CAETANO GALINDO Breves entrevistas... já foi lançado pela mesma Companhia das Letras, em tradução do José Rubens Siqueira. Agora tem esse volume de ensaios com tradução dos “Danieis”, Galera e Pellizzari. Claro que ainda é pouco. A ideia da editora é fazer esse Infinite jest e, na sequência – o contrato já foi assinado – o Pale King também. Oblivion, o último livro que ele publicou em vida, é simplesmente sublime. Quem sabe fica esse para o futuro...
CONTINENTE Tu pode explicar um pouco a imersão no personagem David Foster Wallace? Porque traduzir não é só converter as palavras, mas fazer transparecer o estilo. O que você precisa saber dele pra traduzir o texto?
CAETANO GALINDO A minha sorte é que quando sentei pra traduzir Infinite jest, eu já tinha lido tudo o que ele escreveu. E relido boa parte. Já tinha estudado a técnica dele sozinho e em conversas com amigos – os “Danieis”, o André Conti... –, já tinha dado aulas sobre ele – uma disciplina só sobre o escritor e quatro disciplinas de tradução baseadas na análise de um conto dele. Eu sabia onde estava pisando. O “estilo” ou “os estilos” David Foster Wallace me saem com alguma facilidade. Eu tenho uma bela familiaridade com as excentricidades, as obsessões e as características dele.
CONTINENTE Mas o que principalmente te atrai nele?
CAETANO GALINDO Tem a coisa técnica, de estrutura geral da narrativa. Tem a prosa, uma estranha mistura de oralidade e todo tipo de registro, num fluxo que funciona às mil maravilhas, mas que, se observada sob a perspectiva da análise sintática tradicional, por exemplo, muitas vezes é toda “errada”. E tem o interesse humano. Às vezes, me parece que ler David Foster Wallace é menos como ler Joyce – que é a comparação que sempre surge – do que como ler Thomas Mann, Tolstoi... Você lê – entre outras razões – pra saber o que ele pensava de certas coisas. A postura humana e ética dele é extremamente interessante. Me mudou como pessoa, pra sempre.
CONTINENTE Você tem medo de soltar muitos detalhes do enredo no blog ou faz parte do esquema?
CAETANO GALINDO Não há assim tantos “segredos”. O livro é – nesse sentido, de trama – muito mais uma questão de “como” que de “o quê”. Mas eu me seguro sim. Eu sou um leitor tradicional.

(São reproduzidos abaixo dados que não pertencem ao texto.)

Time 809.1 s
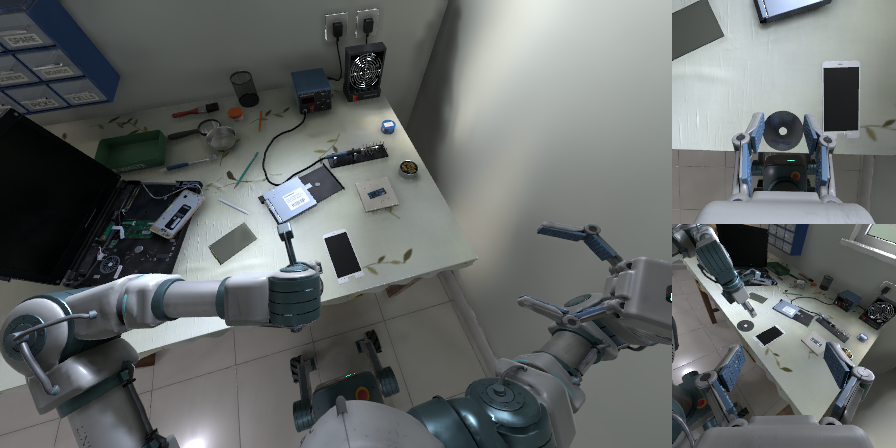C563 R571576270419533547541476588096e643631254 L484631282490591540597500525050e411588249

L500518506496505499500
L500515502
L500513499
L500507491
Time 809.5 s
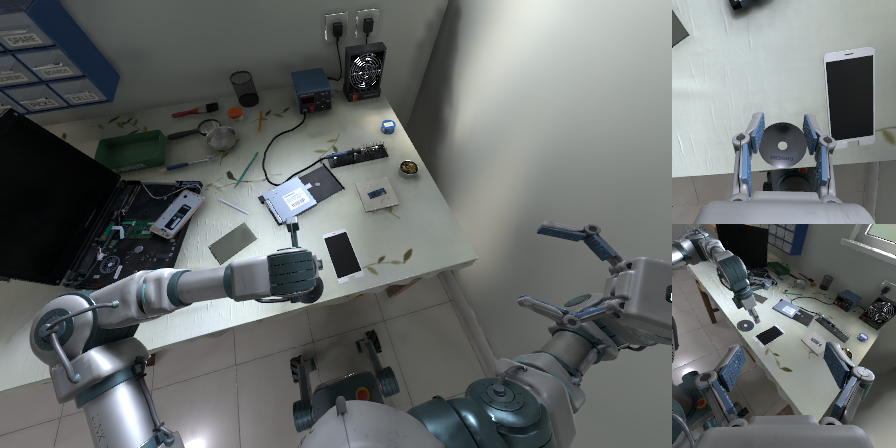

Odeio que me contem coisas que eu não precisava saber.
CONTINENTE Pra quando você prevê o final da tradução? Tem deadline? Como você encaixa o trabalho de tradutor com as outras atividades? Tem meta diária?
CAETANO GALINDO Devo – nos dois sentidos – entregar até junho/julho. Como que eu encaixo? Ora, quando dá. Posso passar duas, três semanas, sem tocar no livro – em período de provas na universidade, de defesa de orientando, quando estou fechando algum texto meu pra publicação em revistas acadêmicas ou, agora, por exemplo, porque sou membro da banca de seleção para o mestrado em estudos literários. No entanto, tenho metas mensais. Até setembro eu estava adiantado, o que me garantiu o fechamento de outubro. Novembro, a não ser que eu alopre totalmente na semana que vem, deve dar atraso.
CONTINENTE Esse é o segundo catatau que você traduz. Depois de muito tempo trabalhando em cima de Ulysses, qual foi o sentimento de vê-lo saindo das suas mãos – de alívio ou de pai que não quer ver o filho ir embora? Acha que vai acontecer algo assim com o Infinite jestou é menos intenso?
CAETANO GALINDO O Ulysses foi uma incrível satisfação. Chorei, mesmo, quando mandei o email com o texto final. Chorei quando o livro chegou. Mas feliz. Sempre. Foram dez anos de trabalho, ali. Infinite jest vai ser um alívio diferente. De não ter ficado louco, de ter dado conta do prazo.